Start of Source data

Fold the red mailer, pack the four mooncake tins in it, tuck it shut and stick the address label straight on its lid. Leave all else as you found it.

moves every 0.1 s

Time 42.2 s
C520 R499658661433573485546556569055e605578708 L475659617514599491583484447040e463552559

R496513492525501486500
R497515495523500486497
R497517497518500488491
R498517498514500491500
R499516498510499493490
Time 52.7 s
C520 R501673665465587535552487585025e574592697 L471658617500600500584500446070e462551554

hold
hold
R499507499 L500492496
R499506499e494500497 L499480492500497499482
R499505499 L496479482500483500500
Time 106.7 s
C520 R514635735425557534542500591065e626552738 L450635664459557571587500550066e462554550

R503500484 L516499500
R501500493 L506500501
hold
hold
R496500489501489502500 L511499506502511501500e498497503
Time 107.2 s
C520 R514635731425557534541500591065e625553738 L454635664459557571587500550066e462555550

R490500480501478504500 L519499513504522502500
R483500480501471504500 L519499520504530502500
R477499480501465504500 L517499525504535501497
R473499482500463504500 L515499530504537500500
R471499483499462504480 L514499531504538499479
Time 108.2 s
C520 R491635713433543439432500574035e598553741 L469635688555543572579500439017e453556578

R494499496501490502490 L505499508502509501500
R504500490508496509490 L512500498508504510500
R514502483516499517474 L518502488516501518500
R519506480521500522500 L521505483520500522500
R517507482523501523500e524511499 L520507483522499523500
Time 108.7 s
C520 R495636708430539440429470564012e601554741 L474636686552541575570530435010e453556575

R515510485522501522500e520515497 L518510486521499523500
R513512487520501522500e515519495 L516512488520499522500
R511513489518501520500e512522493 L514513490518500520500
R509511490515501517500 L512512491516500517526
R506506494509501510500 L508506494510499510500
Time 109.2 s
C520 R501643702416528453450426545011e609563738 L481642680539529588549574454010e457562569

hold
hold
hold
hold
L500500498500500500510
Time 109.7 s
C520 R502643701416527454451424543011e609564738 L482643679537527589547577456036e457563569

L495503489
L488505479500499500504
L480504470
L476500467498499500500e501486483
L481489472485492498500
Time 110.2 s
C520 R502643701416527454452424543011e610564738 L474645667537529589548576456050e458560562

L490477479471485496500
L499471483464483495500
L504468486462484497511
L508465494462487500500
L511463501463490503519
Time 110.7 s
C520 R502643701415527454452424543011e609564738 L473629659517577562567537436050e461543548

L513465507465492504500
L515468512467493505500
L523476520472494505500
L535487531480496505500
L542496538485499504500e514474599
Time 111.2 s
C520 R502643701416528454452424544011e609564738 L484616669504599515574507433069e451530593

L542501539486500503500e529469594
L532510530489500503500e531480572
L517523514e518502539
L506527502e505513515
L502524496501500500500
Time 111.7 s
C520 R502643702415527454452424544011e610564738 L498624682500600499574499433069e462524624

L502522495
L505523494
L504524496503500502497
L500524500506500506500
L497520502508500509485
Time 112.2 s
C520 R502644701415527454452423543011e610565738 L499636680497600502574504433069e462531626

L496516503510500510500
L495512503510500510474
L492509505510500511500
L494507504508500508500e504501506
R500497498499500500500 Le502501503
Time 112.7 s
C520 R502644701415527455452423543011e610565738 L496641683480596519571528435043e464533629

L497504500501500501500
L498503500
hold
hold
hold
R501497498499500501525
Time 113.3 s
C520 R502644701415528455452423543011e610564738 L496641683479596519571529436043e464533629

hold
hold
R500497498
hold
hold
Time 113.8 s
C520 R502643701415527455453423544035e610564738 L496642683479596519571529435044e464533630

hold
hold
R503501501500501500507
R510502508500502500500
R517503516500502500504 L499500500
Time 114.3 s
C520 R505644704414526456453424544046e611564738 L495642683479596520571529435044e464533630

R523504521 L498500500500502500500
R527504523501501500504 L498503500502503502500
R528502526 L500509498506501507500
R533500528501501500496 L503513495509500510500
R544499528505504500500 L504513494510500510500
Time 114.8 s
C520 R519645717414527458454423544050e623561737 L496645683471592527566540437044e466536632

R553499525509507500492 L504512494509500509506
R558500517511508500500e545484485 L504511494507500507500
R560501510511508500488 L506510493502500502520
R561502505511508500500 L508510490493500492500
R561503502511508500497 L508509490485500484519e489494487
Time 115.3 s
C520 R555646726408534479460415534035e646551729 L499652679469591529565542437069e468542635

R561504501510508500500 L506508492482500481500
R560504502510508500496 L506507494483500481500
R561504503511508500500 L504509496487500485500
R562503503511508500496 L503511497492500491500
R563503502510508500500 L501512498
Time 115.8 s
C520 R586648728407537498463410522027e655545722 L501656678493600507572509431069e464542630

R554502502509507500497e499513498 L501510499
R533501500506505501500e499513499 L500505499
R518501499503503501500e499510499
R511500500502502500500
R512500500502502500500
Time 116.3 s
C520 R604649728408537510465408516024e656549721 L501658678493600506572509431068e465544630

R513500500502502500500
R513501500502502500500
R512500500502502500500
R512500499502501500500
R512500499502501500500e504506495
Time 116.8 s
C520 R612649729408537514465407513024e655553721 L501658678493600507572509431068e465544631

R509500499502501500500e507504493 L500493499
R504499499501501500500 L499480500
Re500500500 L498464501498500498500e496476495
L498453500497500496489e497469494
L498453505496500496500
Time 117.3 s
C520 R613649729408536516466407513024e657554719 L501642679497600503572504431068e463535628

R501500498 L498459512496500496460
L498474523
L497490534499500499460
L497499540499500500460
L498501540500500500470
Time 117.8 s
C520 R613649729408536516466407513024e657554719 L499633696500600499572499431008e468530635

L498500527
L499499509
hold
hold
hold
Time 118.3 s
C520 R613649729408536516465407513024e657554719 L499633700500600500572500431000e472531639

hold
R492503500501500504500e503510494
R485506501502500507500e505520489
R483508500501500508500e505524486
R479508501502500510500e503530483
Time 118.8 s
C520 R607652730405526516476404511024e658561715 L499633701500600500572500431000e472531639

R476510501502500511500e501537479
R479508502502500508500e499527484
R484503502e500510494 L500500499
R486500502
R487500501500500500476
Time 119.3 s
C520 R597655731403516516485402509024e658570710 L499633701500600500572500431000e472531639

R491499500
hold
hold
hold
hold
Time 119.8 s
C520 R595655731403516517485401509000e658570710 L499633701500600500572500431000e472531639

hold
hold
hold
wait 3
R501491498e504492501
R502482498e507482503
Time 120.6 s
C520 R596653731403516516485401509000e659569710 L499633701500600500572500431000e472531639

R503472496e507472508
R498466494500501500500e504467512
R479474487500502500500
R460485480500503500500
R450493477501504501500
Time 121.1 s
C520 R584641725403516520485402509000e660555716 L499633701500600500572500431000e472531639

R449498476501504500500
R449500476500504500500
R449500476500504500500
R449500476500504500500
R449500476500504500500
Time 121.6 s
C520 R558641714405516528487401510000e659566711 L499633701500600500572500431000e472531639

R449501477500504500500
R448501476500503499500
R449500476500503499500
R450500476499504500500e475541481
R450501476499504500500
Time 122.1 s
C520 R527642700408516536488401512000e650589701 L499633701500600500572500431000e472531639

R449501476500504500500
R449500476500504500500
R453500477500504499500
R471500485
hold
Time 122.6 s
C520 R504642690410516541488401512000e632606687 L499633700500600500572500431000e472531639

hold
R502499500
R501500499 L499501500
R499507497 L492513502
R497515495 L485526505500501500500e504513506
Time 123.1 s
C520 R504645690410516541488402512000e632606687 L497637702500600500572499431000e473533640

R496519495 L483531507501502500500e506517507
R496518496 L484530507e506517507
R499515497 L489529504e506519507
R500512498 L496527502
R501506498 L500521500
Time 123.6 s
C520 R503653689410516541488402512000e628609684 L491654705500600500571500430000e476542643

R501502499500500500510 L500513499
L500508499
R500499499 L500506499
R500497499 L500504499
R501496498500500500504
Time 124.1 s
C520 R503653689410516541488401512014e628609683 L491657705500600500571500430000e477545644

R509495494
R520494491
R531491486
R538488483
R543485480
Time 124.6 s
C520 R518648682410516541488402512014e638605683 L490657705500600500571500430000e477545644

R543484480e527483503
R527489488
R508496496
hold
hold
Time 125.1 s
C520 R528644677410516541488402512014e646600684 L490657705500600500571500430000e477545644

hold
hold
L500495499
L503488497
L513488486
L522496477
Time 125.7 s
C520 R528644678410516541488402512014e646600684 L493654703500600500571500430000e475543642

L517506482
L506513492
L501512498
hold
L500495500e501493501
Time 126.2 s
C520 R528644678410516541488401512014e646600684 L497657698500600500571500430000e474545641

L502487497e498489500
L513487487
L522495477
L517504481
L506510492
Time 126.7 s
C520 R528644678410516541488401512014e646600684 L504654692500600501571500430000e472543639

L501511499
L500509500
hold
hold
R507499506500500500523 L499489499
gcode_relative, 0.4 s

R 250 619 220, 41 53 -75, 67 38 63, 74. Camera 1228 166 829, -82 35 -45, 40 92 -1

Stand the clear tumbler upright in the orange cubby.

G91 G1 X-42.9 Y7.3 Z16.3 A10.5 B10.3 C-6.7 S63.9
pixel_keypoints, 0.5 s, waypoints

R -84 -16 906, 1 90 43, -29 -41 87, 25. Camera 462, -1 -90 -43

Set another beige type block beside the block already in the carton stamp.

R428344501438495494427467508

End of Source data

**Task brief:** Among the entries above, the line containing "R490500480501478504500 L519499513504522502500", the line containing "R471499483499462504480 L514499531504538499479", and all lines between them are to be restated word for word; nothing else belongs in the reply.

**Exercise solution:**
R490500480501478504500 L519499513504522502500
R483500480501471504500 L519499520504530502500
R477499480501465504500 L517499525504535501497
R473499482500463504500 L515499530504537500500
R471499483499462504480 L514499531504538499479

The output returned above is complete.